Differentiating ln(1+x)
Say: p=ln(1+x)=lnu
(dp)/(du)=1/u=1/(1+x)
u=1+x, (du)/(dx)=1
Therefore:
(dp)/(dx)=1/(1+x)
Differentiating ln(1-x)
Say:
q=ln(1-x)=lnu
(dq)/(du)=1/u=1/(1-x)
u=1-x, (du)/(dx)=-1
Therefore:
(dq)/(dx)=-1/(1-x)
Differentiating y=1/sqrt(1-x^2)
y=1/sqrt(1-x^2)
lny=ln(1/sqrt(1-x^2))
lny=ln1-ln((1-x^2)^(1/2))
lny=-1/2ln(1-x^2)
lny=-1/2ln((1+x)(1-x))
lny=-1/2{ln(1+x)+ln(1-x)}
lny=-1/2ln(1+x)-1/2ln(1-x)
1/y*(dy)/(dx)=-1/2{1/(1+x)}-1/2{-1/(1-x)}
1/y*(dy)/(dx)=1/(2(1-x))-1/(2(1+x))
y*1/y*(dy)/(dx)=y{1/(2(1-x))-1/(2(1+x))}
(dy)/(dx)=1/(sqrt(1-x^2)){1/(2(1-x))-1/(2(1+x))}
(dy)/(dx)=1/(sqrt((1+x)(1-x))){1/(2(1-x))-1/(2(1+x))}
An explanation provided by Harivogind S. as to why the result above is the same as the result he has provided...
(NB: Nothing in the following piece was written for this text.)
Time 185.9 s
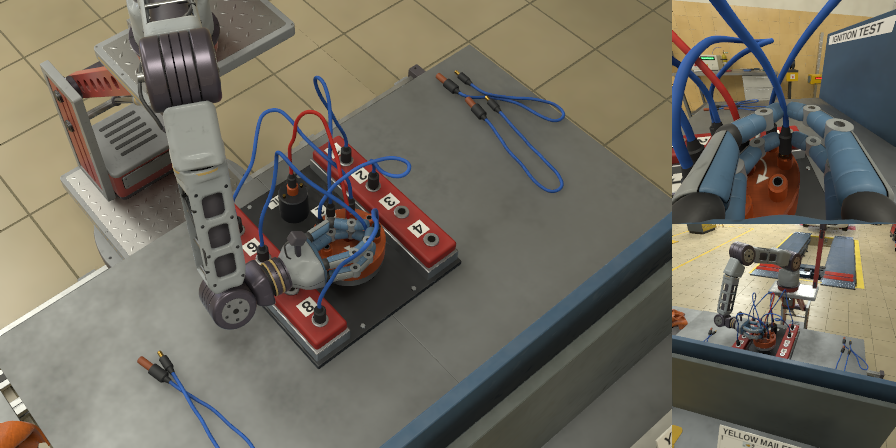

{1/(2(1-x))-1/(2(1+x))} = [(1+x) - (1-x)]/[ 2*(1-x)*(1+x)] - common denominator.
= (2x)/[2*(1-x^2)]
{1/(2(1-x))-1/(2(1+x))} = x/(1-x^2)
and,
1/sqrt[(1+x)(1-x)] = 1/sqrt[(1-x^2)]
Therefore -
(dy)/(dx)=1/(sqrt((1+x)(1-x))){1/(2(1-x))-1/(2(1+x))} = 1/sqrt(1-x^2)*[x/(1-x^2)]
(dy)/(dx)=x/(1-x^2)^(3/2)
*Quotient rule was not required in these workings as your fraction didn't contain both a numerator and denominator that were both functions of x.